We have to handle everything from managing the pipeline to ensuring the files’ optimal physical layout.
Besides the emergence of using object storage for Kafka, ongoing efforts are being made to help organizations streamline the process of converting Kafka’s topic messages to Iceberg tables.
This article will explore the evolution of Kafka’s architecture from its original shared-nothing to the shared-data architecture. Then, we move on to the background and implementation principles behind the development of the Table Topic, the completely open-sourced feature from AutoMQ that helps users manage the end-to-end Kafka-Iceberg pipeline without user inference.
Original Kafka
LinkedIn generated vast amounts of log data, from user activity events (like logins, page views, and clicks) to operational metrics (service call latency, errors, or system resource utilization).
Traditionally used for tracking user engagement and system performance, this log data now enhances production features such as search relevance, recommendations, and ad targeting.
To deal with LinkedIn’s demands for log processing, a team led by Jay Kreps built a messaging system called Kafka. The system combines the benefits of traditional log aggregators and publish/subscribe messaging systems. It was designed to offer high throughput and scalability. Kafka provides an API similar to a messaging system, allowing applications to consume real-time log events.
Kafka was designed with tightly coupled compute and storage, a common approach back then, given that the network was not as fast as it is today. It achieves high throughput by leveraging the page cache and the sequential disk access pattern. Modern OS systems usually borrow unused memory (RAM) portions for the page cache. This cache populates frequently used disk data, avoiding touching the disk directly too often. Thus, the system is much faster, mitigating the latency of disk seeks.
Kafka is designed to make writing (the producers write data) and reading (the consumers consume data) happen sequentially. There is no doubt that with random access, the disk will be slower than RAM, but it can outperform memory slightly when it comes to sequential access.
However, the initial design of Kafka soon showed limitations.
Uber’s Tiered Storage
This tightly coupled design means that scaling storage requires adding more machines, leading to inefficient resource usage.
Kafka's design also relies on replication for message durability. Each partition has a single leader and followers (those storing replicas). All writes must go to the partition’s leader, and reads can be served by a leader or the partition's followers.
When the leader receives messages from producers, the leader replicates them to the followers. This ensures data durability and availability. Because Kafka storage and compute are tightly coupled, any change in cluster membership forces data to move around the network.
The challenges get amplified when companies operate Kafka on the cloud:
It can’t fully leverage the cloud's pay-as-you-go pricing model, as computing and storage cannot be scaled independently.
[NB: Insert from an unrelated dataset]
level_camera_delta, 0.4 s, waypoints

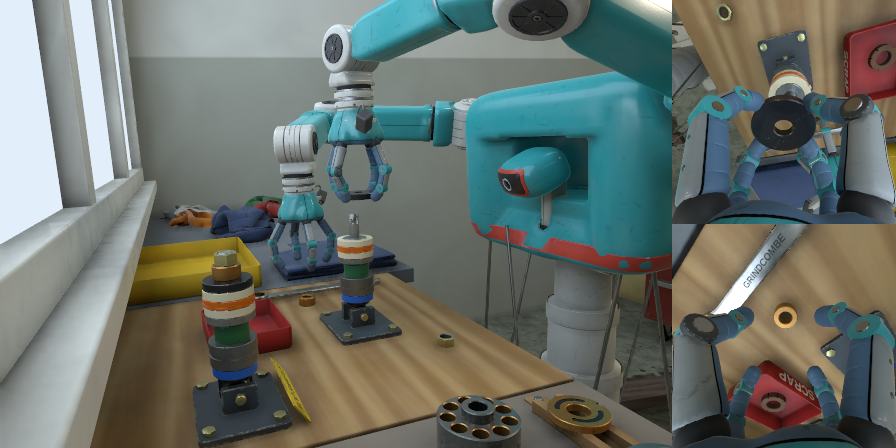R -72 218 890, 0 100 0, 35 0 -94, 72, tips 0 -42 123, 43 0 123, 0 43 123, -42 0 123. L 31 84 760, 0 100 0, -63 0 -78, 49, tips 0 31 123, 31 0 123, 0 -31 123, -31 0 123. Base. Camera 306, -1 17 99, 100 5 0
It can incur significant cross-availability-zone (AZ) data transfer fees because messages are replicated across different AZs.
To address these limitations, Uber proposed Kafka Tiered Storage (KIP-405), introducing a two-tiered storage system:
Local storage (broker disk) stores the most recent data.
Remote storage (HDFS/S3/GCS) stores historical data.
However, the problem was not completely solved. The broker is still stateful.
The trend of shared storage
The year 2023 witnessed the emergence of building Kafka on object storage. At least five vendors have introduced a solution like that since 2023. We had WarpStream and AutoMQ in 2023, Confluent Freight Clusters, Bufstream, or Redpanda Cloud Topics in 2024.
These new systems promise to offer alternatives to Kafka that:
Would be cheaper
Would be way easier to maintain and operate.
Each vendor did this with their approach. At the high level, these systems try to speak the Kafka protocol and store complete data in the object storage. Bufstream and Warpstream rewrite the Kafka protocol from scratch. AutoMQ takes a very different approach, leveraging Kafka’s code for the protocol layer to ensure 100% Kafka compatibility while re-implementing the storage layer so the broker can write data to the object storage without sacrificing the latency due to the introduction of the write-ahead log.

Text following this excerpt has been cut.